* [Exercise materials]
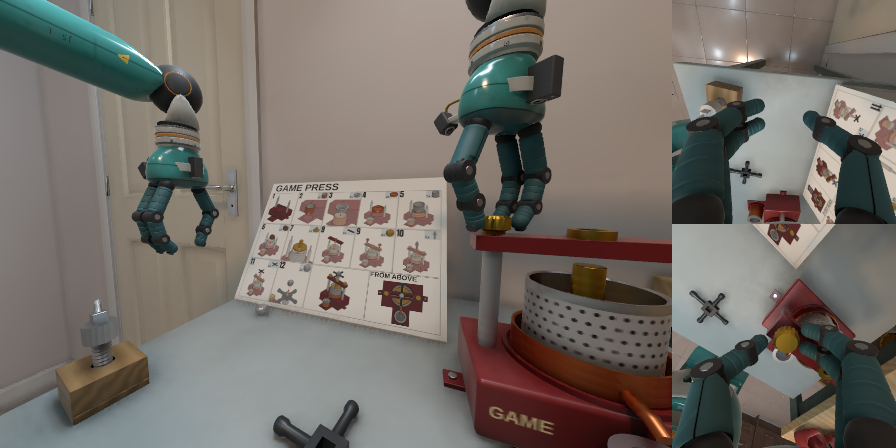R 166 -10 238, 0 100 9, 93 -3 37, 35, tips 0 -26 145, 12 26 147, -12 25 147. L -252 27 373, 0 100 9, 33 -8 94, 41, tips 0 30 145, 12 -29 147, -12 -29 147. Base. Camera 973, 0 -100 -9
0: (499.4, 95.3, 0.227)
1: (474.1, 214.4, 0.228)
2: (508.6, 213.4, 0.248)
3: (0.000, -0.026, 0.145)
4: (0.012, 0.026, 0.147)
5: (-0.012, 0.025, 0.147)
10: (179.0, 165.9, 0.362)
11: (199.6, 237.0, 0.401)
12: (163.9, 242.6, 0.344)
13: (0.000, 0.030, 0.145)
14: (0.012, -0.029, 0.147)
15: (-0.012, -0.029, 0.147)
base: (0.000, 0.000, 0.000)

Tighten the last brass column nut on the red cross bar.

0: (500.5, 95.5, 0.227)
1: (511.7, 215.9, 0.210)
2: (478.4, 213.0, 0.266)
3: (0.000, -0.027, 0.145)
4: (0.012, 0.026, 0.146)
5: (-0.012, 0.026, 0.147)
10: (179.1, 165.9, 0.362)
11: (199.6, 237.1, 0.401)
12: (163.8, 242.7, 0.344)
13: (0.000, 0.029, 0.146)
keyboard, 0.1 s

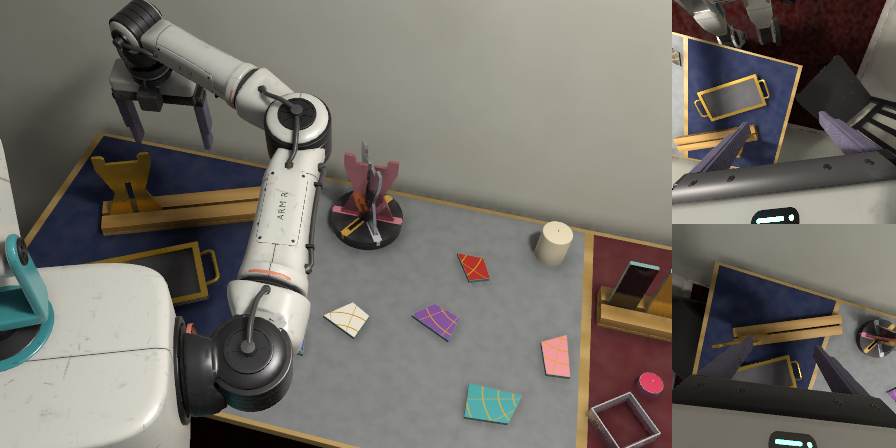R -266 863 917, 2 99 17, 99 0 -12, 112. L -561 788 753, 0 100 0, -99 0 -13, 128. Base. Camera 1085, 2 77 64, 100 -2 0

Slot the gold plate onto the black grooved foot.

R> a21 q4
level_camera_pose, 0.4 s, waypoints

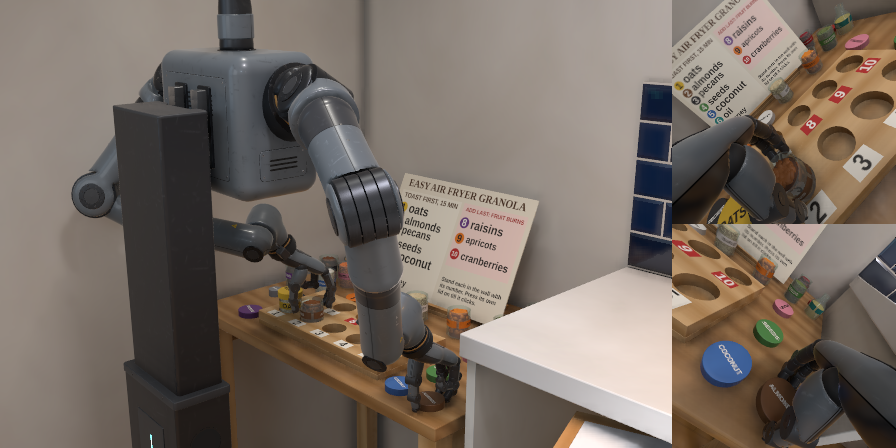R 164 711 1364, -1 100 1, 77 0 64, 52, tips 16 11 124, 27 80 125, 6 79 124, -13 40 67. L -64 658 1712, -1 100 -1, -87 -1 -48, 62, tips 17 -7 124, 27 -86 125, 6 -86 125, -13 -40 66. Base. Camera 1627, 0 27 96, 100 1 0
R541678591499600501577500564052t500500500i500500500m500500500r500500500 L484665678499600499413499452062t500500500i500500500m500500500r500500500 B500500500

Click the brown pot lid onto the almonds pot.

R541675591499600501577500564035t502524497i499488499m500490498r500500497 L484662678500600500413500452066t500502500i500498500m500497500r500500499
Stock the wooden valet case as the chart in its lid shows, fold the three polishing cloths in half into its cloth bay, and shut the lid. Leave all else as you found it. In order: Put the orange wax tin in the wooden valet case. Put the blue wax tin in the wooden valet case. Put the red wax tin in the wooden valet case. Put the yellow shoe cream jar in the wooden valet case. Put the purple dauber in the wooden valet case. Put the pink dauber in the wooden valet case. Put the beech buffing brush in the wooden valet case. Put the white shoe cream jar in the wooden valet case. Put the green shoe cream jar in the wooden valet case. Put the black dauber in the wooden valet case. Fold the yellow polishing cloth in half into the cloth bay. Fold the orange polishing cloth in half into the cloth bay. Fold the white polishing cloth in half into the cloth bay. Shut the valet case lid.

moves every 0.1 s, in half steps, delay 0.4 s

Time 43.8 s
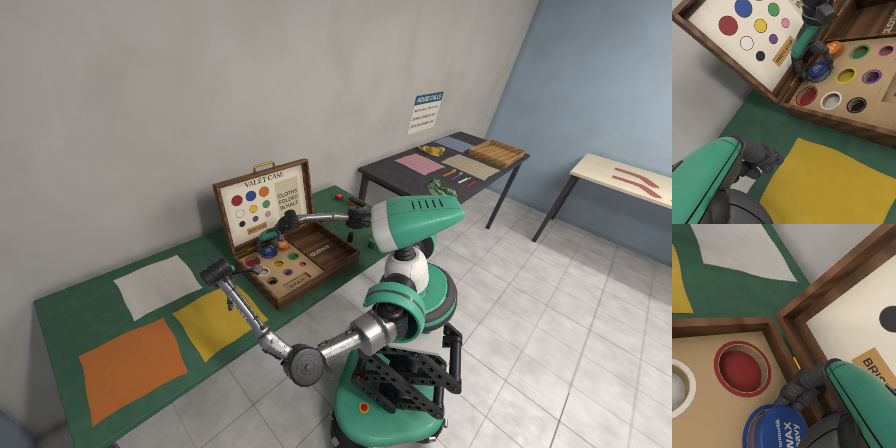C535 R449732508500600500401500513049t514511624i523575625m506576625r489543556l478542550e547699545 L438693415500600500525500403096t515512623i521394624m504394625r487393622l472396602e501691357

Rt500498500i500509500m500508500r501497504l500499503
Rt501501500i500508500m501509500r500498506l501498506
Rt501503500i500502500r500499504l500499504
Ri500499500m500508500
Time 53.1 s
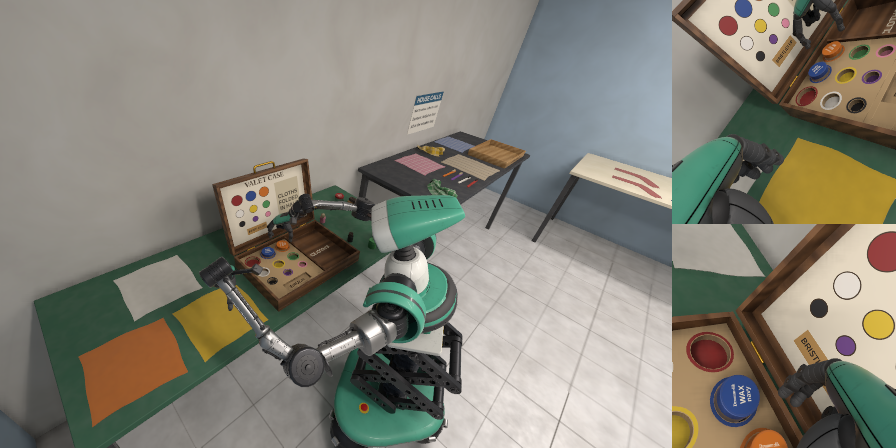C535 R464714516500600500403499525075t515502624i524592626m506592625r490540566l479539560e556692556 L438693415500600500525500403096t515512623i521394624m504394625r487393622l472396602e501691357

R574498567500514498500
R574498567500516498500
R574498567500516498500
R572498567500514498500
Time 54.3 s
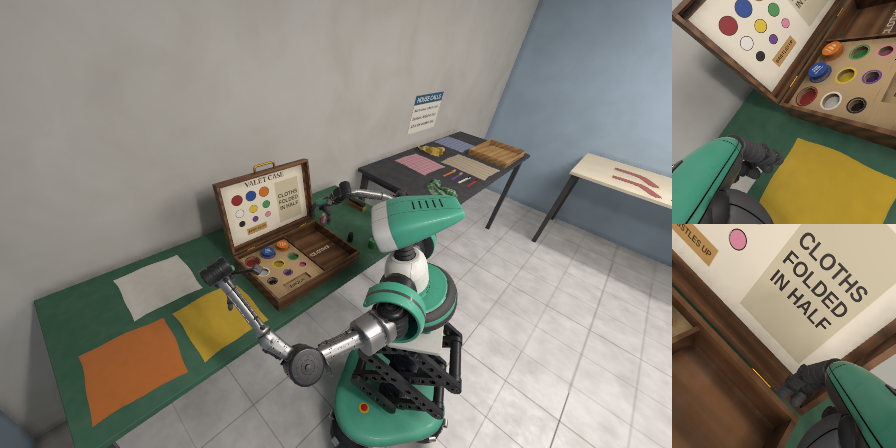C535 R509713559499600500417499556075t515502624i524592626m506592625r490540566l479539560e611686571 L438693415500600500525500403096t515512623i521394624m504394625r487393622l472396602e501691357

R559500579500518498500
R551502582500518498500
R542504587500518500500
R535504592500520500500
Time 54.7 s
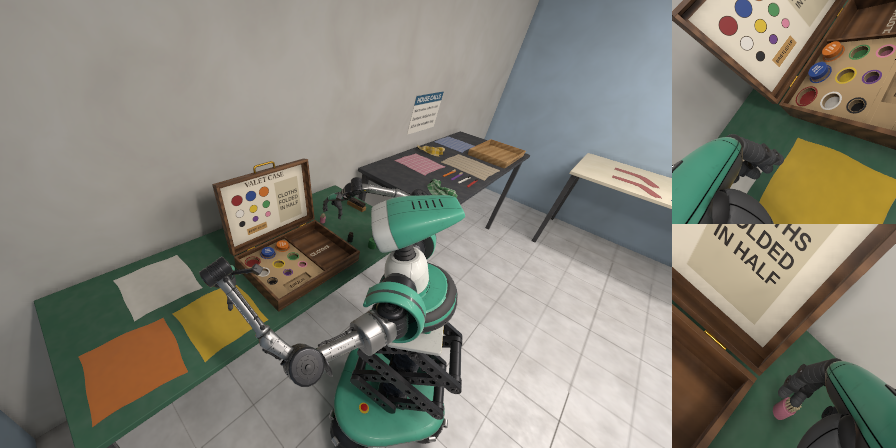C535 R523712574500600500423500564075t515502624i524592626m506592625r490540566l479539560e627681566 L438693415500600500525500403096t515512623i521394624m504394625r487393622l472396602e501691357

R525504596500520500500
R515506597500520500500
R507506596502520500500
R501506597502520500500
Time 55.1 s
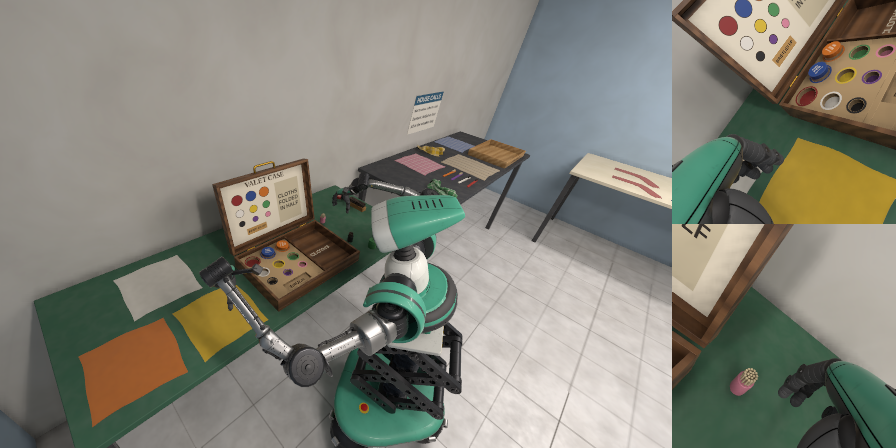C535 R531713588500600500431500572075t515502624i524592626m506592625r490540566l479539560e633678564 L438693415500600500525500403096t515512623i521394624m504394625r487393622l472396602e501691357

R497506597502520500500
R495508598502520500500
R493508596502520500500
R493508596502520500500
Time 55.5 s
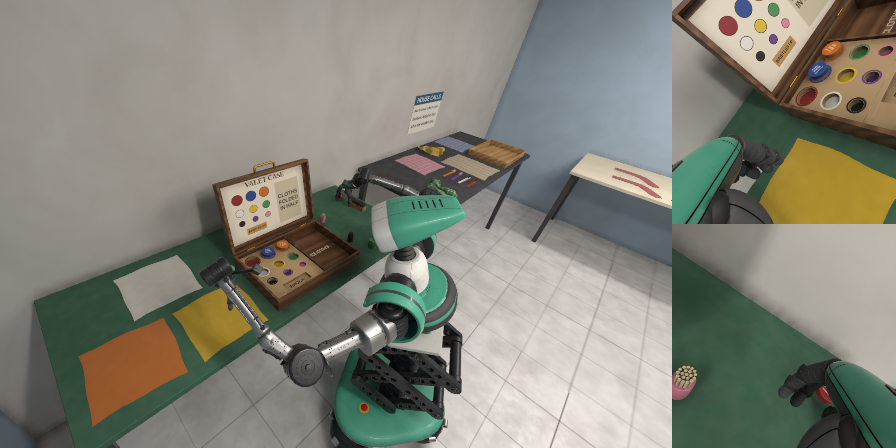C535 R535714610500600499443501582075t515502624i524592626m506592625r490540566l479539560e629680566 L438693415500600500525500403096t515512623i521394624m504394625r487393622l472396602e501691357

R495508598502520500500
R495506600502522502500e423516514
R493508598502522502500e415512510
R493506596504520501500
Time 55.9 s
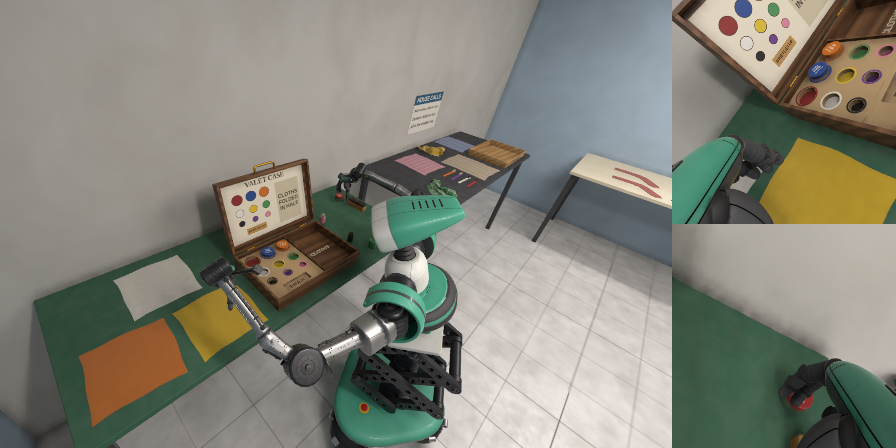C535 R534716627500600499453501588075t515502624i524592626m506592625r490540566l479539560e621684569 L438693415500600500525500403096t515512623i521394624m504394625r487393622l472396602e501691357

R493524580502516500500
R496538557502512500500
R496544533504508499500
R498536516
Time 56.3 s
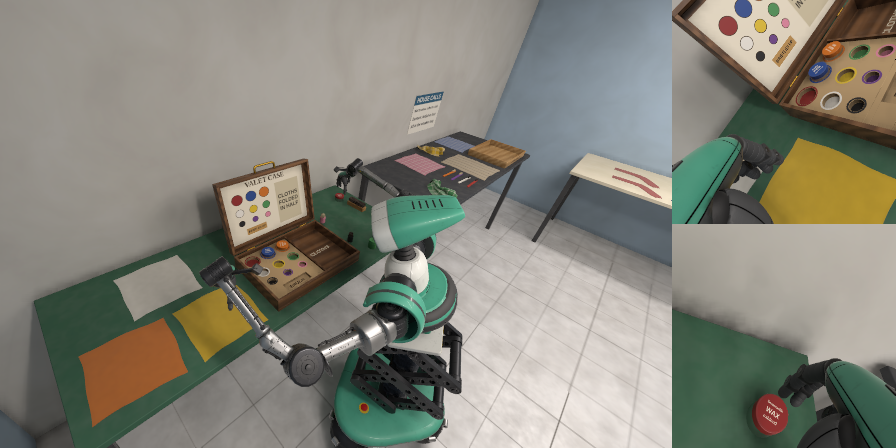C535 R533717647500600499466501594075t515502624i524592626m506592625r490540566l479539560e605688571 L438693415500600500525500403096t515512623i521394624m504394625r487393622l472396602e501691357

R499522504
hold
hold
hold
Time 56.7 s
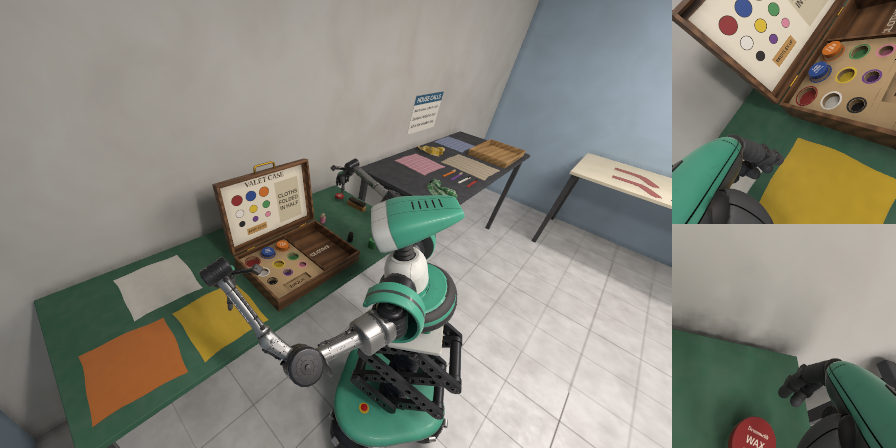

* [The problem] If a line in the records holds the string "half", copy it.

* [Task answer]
Stock the wooden valet case as the chart in its lid shows, fold the three polishing cloths in half into its cloth bay, and shut the lid. Leave all else as you found it. In order: Put the orange wax tin in the wooden valet case. Put the blue wax tin in the wooden valet case. Put the red wax tin in the wooden valet case. Put the yellow shoe cream jar in the wooden valet case. Put the purple dauber in the wooden valet case. Put the pink dauber in the wooden valet case. Put the beech buffing brush in the wooden valet case. Put the white shoe cream jar in the wooden valet case. Put the green shoe cream jar in the wooden valet case. Put the black dauber in the wooden valet case. Fold the yellow polishing cloth in half into the cloth bay. Fold the orange polishing cloth in half into the cloth bay. Fold the white polishing cloth in half into the cloth bay. Shut the valet case lid.
moves every 0.1 s, in half steps, delay 0.4 s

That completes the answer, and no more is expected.